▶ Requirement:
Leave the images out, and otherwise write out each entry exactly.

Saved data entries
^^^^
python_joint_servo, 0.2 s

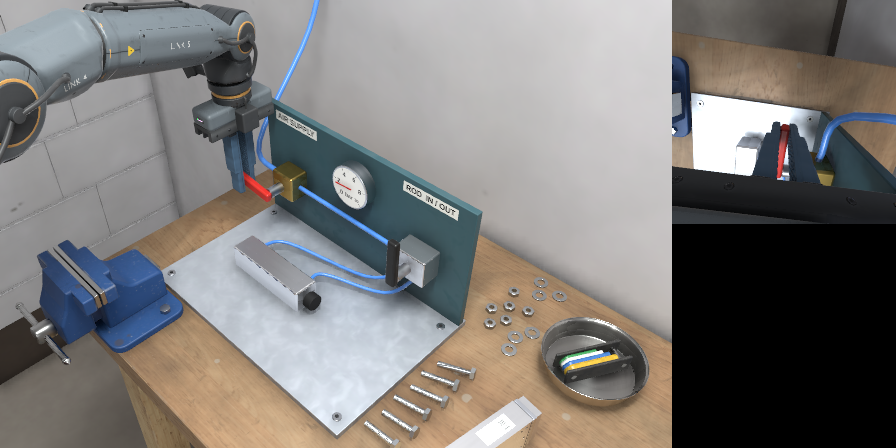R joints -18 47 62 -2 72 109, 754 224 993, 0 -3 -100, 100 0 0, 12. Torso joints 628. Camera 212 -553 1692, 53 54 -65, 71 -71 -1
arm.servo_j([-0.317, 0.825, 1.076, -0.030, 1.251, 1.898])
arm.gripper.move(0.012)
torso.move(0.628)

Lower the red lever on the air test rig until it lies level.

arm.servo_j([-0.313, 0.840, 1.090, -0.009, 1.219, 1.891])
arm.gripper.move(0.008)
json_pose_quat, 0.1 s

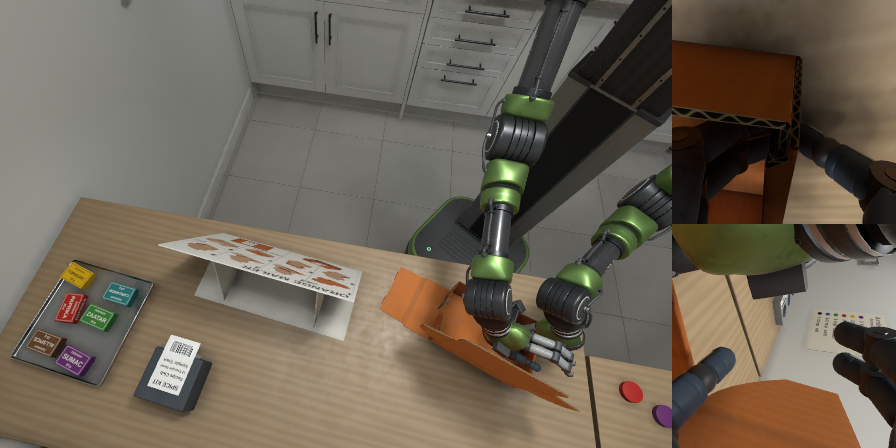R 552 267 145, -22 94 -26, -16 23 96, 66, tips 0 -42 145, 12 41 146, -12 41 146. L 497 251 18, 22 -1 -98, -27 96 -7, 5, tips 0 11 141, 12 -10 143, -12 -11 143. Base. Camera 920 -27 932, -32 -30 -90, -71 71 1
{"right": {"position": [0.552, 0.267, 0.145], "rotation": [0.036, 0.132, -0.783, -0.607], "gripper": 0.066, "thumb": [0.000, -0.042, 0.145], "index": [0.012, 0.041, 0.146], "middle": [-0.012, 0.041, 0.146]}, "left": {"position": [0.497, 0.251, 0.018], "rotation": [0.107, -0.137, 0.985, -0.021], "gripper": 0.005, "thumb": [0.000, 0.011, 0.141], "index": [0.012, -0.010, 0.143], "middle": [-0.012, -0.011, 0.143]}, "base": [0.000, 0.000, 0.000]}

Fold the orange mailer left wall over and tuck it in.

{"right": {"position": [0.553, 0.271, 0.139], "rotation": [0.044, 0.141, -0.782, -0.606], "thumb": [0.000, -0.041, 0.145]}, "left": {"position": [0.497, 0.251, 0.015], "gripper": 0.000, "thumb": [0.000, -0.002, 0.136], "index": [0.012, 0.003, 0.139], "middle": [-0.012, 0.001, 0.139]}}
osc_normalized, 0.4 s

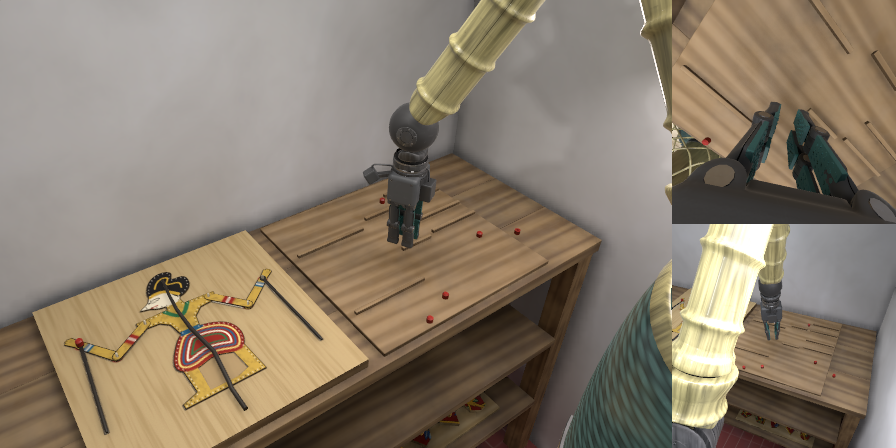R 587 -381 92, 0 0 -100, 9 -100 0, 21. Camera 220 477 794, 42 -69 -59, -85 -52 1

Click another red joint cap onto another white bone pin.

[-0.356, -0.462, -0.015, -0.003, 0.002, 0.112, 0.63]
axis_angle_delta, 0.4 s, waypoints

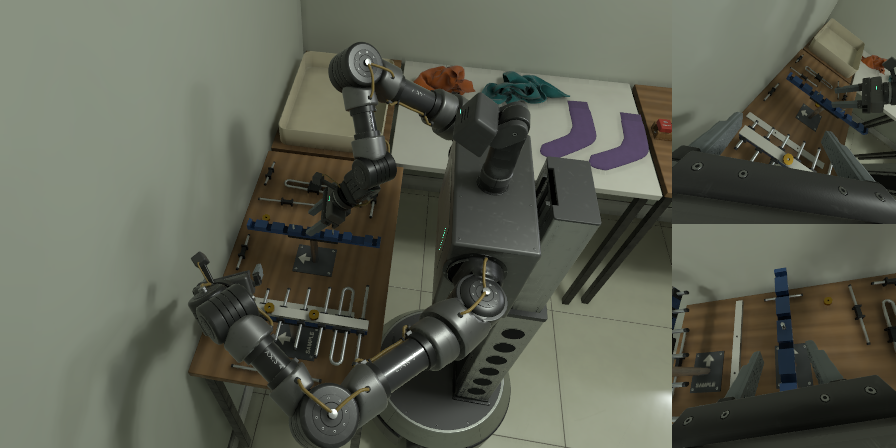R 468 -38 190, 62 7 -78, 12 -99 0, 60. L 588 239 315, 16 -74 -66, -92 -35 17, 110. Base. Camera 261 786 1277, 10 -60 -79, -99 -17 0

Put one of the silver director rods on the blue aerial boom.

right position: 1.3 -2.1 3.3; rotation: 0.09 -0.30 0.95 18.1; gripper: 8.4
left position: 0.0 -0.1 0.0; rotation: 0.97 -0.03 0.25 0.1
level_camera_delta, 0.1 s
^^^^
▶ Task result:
python_joint_servo, 0.2 s

R joints -18 47 62 -2 72 109, 754 224 993, 0 -3 -100, 100 0 0, 12. Torso joints 628. Camera 212 -553 1692, 53 54 -65, 71 -71 -1
arm.servo_j([-0.317, 0.825, 1.076, -0.030, 1.251, 1.898])
arm.gripper.move(0.012)
torso.move(0.628)

Lower the red lever on the air test rig until it lies level.

arm.servo_j([-0.313, 0.840, 1.090, -0.009, 1.219, 1.891])
arm.gripper.move(0.008)
json_pose_quat, 0.1 s

R 552 267 145, -22 94 -26, -16 23 96, 66, tips 0 -42 145, 12 41 146, -12 41 146. L 497 251 18, 22 -1 -98, -27 96 -7, 5, tips 0 11 141, 12 -10 143, -12 -11 143. Base. Camera 920 -27 932, -32 -30 -90, -71 71 1
{"right": {"position": [0.552, 0.267, 0.145], "rotation": [0.036, 0.132, -0.783, -0.607], "gripper": 0.066, "thumb": [0.000, -0.042, 0.145], "index": [0.012, 0.041, 0.146], "middle": [-0.012, 0.041, 0.146]}, "left": {"position": [0.497, 0.251, 0.018], "rotation": [0.107, -0.137, 0.985, -0.021], "gripper": 0.005, "thumb": [0.000, 0.011, 0.141], "index": [0.012, -0.010, 0.143], "middle": [-0.012, -0.011, 0.143]}, "base": [0.000, 0.000, 0.000]}

Fold the orange mailer left wall over and tuck it in.

{"right": {"position": [0.553, 0.271, 0.139], "rotation": [0.044, 0.141, -0.782, -0.606], "thumb": [0.000, -0.041, 0.145]}, "left": {"position": [0.497, 0.251, 0.015], "gripper": 0.000, "thumb": [0.000, -0.002, 0.136], "index": [0.012, 0.003, 0.139], "middle": [-0.012, 0.001, 0.139]}}
osc_normalized, 0.4 s

R 587 -381 92, 0 0 -100, 9 -100 0, 21. Camera 220 477 794, 42 -69 -59, -85 -52 1

Click another red joint cap onto another white bone pin.

[-0.356, -0.462, -0.015, -0.003, 0.002, 0.112, 0.63]
axis_angle_delta, 0.4 s, waypoints

R 468 -38 190, 62 7 -78, 12 -99 0, 60. L 588 239 315, 16 -74 -66, -92 -35 17, 110. Base. Camera 261 786 1277, 10 -60 -79, -99 -17 0

Put one of the silver director rods on the blue aerial boom.

right position: 1.3 -2.1 3.3; rotation: 0.09 -0.30 0.95 18.1; gripper: 8.4
left position: 0.0 -0.1 0.0; rotation: 0.97 -0.03 0.25 0.1
level_camera_delta, 0.1 s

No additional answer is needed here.